A plain query each time would scan entities, join criteria, and re-run comparisons - expensive at scale. A materialized view stores precomputed results on disk so reads avoid recomputing everything. Unlike a normal view (just a saved query), the MV persists rows. See ClickHouse’s docs on incremental materialized views.

ClickHouse docs diagram on incremental materialized views

We want segmentation results updated on write as new contacts land.

The MV segment_membership_mv reads from entities and criteria and stores:

tenant_id
segment_id
filters (the segment’s criteria snapshot)
entity_id
properties

In the GitHub repo, the target table segment_membership is created before the MV - tune ENGINE and ORDER BY for your case.

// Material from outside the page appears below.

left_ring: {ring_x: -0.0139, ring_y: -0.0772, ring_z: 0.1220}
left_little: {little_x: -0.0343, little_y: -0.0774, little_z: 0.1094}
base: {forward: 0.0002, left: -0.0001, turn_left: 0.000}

CREATE MATERIALIZED VIEW segment_membership_mv
TO segment_membership
AS SELECT
    e.tenant_id,
    c.segment_id,
    c.filters,
    e.entity_id,
    e.properties
FROM entities AS e
INNER JOIN criteria AS c ON e.tenant_id = c.tenant_id
WHERE arrayAll(
    filter -> filterMatches(
      filter.data_type,
      JSONExtractString(e.properties::String, filter.property_path),
      filter.operator,
      filter.value) = 1,
    c.filters
);

Same WHERE as the ad-hoc query. On each insert into entities, matching rows are appended to segment_membership without reprocessing the whole table.

Example

Premium users in São Paulo:

INSERT INTO criteria (tenant_id, segment_id, filters) VALUES
(1,'premium_sp',
    [
      ('is_premium', 'eq', 'true', 'boolean'),
      ('city', 'eq', 'São Paulo', 'string')
    ]
);

INSERT INTO entities (tenant_id, entity_id, properties, event_time) VALUES
(1, 'user1', '{"is_premium": true, "city": "São Paulo"}', now()),
(1, 'user2', '{"is_premium": false, "city": "Rio de Janeiro"}', now());

SELECT * FROM segment_membership;

   ┌─tenant_id─┬─segment_id─┬─filters───────────────────────────────────────────────────────────────────┬─entity_id─┬─properties─────────────────────────────┐
1. │         1 │ premium_sp │ [('is_premium','eq','true','boolean'),('city','eq','São Paulo','string')] │ user1     │ {"city":"São Paulo","is_premium":true} │
   └───────────┴────────────┴───────────────────────────────────────────────────────────────────────────┴───────────┴────────────────────────────────────────┘

user1 matched premium_sp at insert time.

Conclusion

We walked through testing ClickHouse functions with a segmentation-style example: UDFs for comparisons, a criteria model with tuple arrays, queries using arrayAll and JSONExtractString, and a materialized view to persist memberships. Everything here is educational - production systems need hardening and optimization.

As I keep learning, the GitHub repository may diverge from this post; I’ll refine the setup and experiment with new ideas. Contributions and feedback are welcome.